Retool Cloud is SOC 2 Type II certified. HIPAA and GDPR compliance is available on Enterprise plans with a signed Business Associate Agreement (BAA) for HIPAA. Self-hosted deployments give you full control over data residency for GDPR compliance. Check Retool's Trust Center at trust.retool.com for the current compliance documentation.

### Can end users see the API keys stored in Retool configuration variables?

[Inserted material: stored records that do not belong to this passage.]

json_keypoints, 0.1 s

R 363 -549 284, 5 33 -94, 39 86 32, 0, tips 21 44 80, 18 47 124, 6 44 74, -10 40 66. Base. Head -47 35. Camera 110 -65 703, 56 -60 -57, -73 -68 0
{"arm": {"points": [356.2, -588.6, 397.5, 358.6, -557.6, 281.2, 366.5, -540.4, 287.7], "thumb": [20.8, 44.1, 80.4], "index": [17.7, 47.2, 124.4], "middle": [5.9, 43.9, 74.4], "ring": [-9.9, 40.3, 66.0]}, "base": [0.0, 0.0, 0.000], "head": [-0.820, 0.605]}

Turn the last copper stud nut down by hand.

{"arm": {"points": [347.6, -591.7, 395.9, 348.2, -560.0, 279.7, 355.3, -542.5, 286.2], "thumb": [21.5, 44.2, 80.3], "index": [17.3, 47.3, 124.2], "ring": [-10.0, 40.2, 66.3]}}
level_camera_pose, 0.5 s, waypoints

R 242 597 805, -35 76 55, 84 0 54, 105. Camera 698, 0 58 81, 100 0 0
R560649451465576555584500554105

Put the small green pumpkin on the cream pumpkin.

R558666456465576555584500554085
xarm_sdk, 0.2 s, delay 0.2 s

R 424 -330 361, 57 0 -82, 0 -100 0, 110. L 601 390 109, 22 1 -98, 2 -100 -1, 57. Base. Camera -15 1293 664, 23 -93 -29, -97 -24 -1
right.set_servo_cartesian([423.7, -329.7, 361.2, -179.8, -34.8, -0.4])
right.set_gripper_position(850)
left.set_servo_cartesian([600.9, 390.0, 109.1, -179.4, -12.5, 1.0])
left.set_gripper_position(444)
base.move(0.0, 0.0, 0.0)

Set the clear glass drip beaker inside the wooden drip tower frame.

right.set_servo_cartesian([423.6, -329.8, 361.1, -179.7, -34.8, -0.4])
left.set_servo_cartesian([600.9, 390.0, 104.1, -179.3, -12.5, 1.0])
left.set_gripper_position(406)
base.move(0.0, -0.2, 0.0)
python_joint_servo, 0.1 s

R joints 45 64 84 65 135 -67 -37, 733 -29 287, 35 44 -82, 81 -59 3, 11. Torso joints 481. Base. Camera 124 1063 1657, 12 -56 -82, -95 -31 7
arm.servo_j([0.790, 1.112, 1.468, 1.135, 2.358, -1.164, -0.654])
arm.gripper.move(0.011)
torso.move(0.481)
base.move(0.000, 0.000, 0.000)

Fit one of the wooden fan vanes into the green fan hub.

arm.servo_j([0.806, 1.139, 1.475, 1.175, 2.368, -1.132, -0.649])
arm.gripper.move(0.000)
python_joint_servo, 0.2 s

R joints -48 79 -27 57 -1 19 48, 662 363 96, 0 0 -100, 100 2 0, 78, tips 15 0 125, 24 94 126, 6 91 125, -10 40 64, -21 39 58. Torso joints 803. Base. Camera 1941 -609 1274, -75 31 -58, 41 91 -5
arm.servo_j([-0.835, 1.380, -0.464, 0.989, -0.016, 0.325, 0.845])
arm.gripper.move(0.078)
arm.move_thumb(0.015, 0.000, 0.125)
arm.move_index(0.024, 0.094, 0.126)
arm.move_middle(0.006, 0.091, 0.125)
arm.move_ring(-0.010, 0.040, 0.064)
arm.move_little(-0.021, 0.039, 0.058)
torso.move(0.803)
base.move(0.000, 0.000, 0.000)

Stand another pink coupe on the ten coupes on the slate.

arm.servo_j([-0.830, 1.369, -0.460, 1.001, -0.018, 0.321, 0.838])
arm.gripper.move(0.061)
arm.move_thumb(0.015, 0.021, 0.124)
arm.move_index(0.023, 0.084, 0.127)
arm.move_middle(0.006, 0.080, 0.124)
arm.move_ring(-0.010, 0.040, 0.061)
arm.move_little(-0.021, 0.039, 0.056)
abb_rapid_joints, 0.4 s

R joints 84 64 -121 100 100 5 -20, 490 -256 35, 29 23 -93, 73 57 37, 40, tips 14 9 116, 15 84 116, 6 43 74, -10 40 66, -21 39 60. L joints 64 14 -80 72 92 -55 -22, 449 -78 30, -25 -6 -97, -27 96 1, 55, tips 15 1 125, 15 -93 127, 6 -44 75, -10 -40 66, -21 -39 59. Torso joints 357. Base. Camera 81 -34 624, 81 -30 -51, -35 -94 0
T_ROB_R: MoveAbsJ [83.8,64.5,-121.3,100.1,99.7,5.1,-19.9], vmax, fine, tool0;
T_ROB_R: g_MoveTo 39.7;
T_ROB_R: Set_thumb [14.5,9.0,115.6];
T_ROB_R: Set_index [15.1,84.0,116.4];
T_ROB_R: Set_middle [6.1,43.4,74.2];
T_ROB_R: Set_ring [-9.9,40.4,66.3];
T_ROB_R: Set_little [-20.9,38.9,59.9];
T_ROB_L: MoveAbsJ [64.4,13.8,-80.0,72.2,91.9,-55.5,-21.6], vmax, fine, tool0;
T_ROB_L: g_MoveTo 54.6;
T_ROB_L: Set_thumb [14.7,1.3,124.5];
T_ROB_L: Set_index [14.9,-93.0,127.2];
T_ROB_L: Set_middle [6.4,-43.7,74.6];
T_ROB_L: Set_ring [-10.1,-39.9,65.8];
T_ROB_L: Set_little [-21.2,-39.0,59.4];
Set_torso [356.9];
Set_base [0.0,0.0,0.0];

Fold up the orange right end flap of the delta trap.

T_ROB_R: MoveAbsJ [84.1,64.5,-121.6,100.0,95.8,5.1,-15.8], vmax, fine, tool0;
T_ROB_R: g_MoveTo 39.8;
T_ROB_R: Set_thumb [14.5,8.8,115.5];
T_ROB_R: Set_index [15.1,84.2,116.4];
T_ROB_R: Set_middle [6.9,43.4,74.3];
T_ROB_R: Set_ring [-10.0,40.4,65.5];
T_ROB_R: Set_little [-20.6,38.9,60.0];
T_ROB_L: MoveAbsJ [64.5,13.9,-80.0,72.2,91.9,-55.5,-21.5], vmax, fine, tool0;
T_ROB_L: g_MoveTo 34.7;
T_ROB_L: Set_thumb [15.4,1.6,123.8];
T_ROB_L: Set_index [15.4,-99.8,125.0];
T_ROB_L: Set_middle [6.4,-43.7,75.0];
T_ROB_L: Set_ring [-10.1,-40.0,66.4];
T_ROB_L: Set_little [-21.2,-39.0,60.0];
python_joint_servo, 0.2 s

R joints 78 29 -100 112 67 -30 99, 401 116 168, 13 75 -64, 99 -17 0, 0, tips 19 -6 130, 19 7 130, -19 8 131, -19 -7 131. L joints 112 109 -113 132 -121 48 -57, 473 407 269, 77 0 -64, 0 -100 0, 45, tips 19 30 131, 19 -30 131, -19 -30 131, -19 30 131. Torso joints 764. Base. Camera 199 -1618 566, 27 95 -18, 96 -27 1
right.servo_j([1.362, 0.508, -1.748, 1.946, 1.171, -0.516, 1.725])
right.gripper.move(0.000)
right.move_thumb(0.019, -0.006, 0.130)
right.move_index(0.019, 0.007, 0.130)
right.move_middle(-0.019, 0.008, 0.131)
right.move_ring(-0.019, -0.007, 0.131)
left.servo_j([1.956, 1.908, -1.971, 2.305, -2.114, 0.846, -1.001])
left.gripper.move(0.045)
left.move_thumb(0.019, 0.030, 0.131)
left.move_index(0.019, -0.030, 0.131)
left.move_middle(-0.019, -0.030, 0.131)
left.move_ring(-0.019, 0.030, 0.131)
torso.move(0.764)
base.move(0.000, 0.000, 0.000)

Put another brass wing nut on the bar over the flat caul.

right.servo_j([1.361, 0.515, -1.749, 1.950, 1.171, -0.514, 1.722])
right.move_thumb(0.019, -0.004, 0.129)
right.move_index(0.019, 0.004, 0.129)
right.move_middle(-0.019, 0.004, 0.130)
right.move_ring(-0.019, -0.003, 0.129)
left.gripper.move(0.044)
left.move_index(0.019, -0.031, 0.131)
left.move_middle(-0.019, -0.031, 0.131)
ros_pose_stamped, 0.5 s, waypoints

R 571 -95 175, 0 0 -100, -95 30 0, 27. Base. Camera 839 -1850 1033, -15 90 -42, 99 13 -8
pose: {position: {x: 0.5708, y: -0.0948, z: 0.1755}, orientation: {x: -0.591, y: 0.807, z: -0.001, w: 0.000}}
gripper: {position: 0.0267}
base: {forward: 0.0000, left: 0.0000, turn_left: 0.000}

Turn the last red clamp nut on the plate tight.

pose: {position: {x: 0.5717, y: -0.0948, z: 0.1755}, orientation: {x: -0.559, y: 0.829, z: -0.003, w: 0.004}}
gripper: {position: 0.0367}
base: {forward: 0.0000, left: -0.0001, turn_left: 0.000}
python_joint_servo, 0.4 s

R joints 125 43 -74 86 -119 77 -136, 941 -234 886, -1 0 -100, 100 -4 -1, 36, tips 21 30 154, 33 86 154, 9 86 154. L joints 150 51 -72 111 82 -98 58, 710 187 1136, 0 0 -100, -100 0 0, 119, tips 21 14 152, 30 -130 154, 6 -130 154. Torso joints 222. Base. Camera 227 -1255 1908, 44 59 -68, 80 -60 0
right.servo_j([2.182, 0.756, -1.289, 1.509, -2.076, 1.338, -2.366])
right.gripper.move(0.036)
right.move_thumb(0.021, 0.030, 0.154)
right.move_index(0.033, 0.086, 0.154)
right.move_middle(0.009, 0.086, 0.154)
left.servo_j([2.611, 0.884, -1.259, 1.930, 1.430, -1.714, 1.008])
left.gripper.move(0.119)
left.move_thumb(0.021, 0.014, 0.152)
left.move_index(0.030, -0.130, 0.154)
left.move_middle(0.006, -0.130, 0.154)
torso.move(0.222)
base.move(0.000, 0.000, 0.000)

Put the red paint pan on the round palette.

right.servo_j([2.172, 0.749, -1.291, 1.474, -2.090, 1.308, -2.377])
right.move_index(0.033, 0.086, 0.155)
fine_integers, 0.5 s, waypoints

No. Secret configuration variables are write-only after creation — their values are never displayed in any Retool UI, not even to Admins. Non-secret configuration variables display their values in Settings to Admins. API keys should always be marked as secret when created.

### What is the fastest way to revoke a compromised user's access in Retool?

In Settings → Users, find the user and click 'Remove user' or 'Deactivate'. For SSO users, disabling the account in your identity provider also revokes Retool access on the next session check (typically within minutes to an hour depending on session timeout settings). Immediately rotate any API keys the user had access to as a precaution.